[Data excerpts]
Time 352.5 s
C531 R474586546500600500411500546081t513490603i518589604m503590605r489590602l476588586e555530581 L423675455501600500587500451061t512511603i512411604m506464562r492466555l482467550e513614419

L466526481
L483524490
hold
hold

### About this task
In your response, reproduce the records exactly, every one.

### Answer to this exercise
Time 352.5 s
C531 R474586546500600500411500546081t513490603i518589604m503590605r489590602l476588586e555530581 L423675455501600500587500451061t512511603i512411604m506464562r492466555l482467550e513614419

L466526481
L483524490
hold
hold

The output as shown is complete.